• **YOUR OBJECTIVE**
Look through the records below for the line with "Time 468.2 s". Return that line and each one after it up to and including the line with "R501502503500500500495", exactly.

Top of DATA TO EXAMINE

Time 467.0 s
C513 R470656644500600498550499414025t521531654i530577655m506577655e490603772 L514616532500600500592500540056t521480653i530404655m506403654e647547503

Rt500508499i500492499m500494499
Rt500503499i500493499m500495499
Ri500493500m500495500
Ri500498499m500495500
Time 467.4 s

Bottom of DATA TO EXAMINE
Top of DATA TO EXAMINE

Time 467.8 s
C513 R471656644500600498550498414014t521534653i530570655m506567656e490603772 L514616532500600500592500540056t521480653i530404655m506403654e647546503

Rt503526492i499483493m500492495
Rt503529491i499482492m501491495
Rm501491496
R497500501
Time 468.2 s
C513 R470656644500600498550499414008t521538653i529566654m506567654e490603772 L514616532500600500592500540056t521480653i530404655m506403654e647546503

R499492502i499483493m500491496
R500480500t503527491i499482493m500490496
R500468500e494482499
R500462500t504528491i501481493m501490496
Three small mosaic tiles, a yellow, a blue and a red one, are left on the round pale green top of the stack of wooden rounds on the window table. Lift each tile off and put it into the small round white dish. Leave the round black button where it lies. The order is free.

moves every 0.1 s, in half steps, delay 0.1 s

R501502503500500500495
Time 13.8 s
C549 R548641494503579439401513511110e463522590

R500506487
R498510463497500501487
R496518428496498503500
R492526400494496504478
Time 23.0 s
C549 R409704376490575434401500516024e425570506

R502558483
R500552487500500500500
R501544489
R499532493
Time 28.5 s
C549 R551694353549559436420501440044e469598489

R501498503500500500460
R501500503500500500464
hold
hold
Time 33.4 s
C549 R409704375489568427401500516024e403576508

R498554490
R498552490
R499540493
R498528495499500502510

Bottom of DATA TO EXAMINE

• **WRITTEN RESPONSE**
Time 468.2 s
C513 R470656644500600498550499414008t521538653i529566654m506567654e490603772 L514616532500600500592500540056t521480653i530404655m506403654e647546503

R499492502i499483493m500491496
R500480500t503527491i499482493m500490496
R500468500e494482499
R500462500t504528491i501481493m501490496
Three small mosaic tiles, a yellow, a blue and a red one, are left on the round pale green top of the stack of wooden rounds on the window table. Lift each tile off and put it into the small round white dish. Leave the round black button where it lies. The order is free.

moves every 0.1 s, in half steps, delay 0.1 s

R501502503500500500495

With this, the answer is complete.